System 427’s ears drooped, pressing closer to his skull. He wasn’t arguing anymore.

"A halo is like a cushion," Heena said. "It might soften how hard someone hits the ground. That doesn’t mean it stops the fall itself. It doesn’t prevent the fall from ’happening’. It simply makes it more survivable. And the cushion is not an excuse for the person who pushed her."

She resumed walking.

"Do you remember World Six?" she asked, after a moment, her tone shifting by a fraction — not softer, but less weaponized, like the difference between a sword being held and a sword being sheathed. "Those NPCs who broke their roles and started living their own lives?"

System 427 brightened, almost involuntarily. "Yeah. They stopped following the script. They refused to die the way they were supposed to — they started making their own choices, even though the plot kept trying to pull them back—"

"Do you think that happened just because we hosts possessed their bodies?" Heena asked.

The lion paused. "I... I mean, that was part of it—"

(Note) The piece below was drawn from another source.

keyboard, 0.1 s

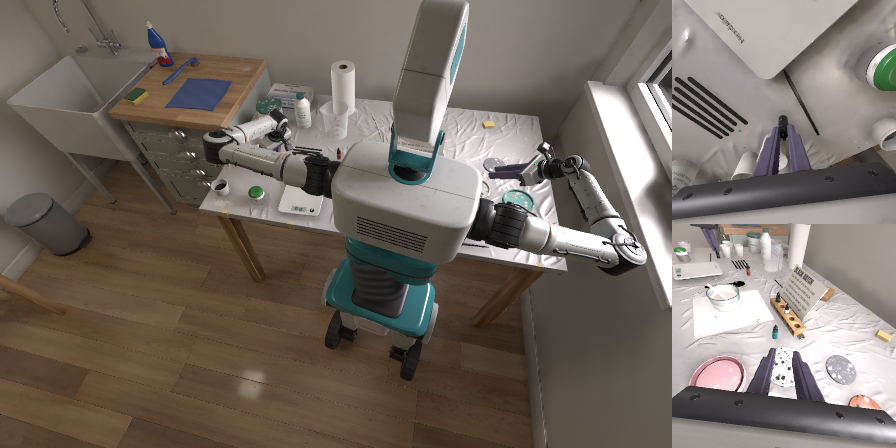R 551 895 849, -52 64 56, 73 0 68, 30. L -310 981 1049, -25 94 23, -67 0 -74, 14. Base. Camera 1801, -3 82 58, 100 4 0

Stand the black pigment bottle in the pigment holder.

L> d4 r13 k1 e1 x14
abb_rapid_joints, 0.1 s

"It was the trigger," she agreed. "But triggers don’t fire themselves. Those people had something underneath — a will, a self, a core of ’I want to live’ that was strong enough to push against the current of the plot. We didn’t put that in them. We gave them a reason to reach for what was already there." She glanced at him. "When the will is strong enough, it resists. When it isn’t, it bends. That’s true with plot. That’s true with halos. That’s true with anything."

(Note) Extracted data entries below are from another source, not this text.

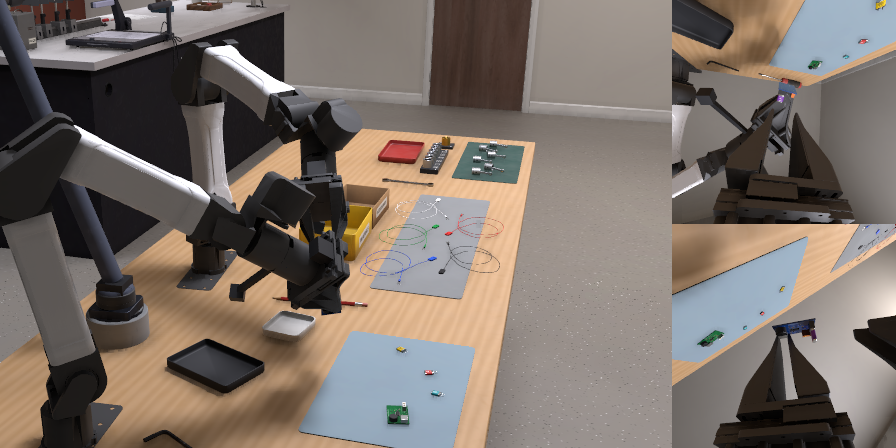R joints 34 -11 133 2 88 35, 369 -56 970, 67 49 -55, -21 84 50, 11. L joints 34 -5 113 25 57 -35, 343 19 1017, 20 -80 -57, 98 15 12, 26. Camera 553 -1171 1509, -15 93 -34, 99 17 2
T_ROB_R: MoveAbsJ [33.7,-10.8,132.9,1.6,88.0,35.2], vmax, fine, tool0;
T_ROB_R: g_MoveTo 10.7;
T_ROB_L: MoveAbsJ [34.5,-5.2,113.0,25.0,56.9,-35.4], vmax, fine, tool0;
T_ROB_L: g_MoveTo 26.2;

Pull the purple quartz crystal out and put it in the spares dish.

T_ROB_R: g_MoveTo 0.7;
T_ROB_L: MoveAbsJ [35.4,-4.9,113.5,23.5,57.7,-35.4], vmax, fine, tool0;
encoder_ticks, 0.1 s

She stopped again. Turned her head toward the courtyard they’d come from, though it was out of sight now — just a direction, a memory of ringing medals and gray ash and bare feet on stone.

"Those servants and knights," she said quietly, almost to herself, "if any of them had a will that genuinely, truly believed that the Empress’s word was the only word that mattered in this palace — the halo couldn’t have touched them. They would have held that line. They would have blocked her at the gate. They would have said ’I’m sorry, my lady, but I cannot admit you without permission, please wait here while I send word’, and no amount of protagonist luck would have found them a floating log if they’d already chosen not to step into the river."

A long pause.

"They failed," she said, "because when it came down to it — when the halo nudged them, when the girl’s face was soft and her story sounded sympathetic and the night was cold and it seemed like such a ’small’ thing — they chose convenience over loyalty. They chose the feeling over the duty. And the halo became their cover story."

System 427 was very quiet.

"...So you’re saying," he said at last, voice smaller than usual, "the halo nudges people. But it doesn’t — it doesn’t ’excuse’ them. They still had to let it work."

Heena’s smile returned.

Thin. Knowing. Sharp at the edges the way something is sharp when it’s been that way so long it’s forgotten what dull felt like.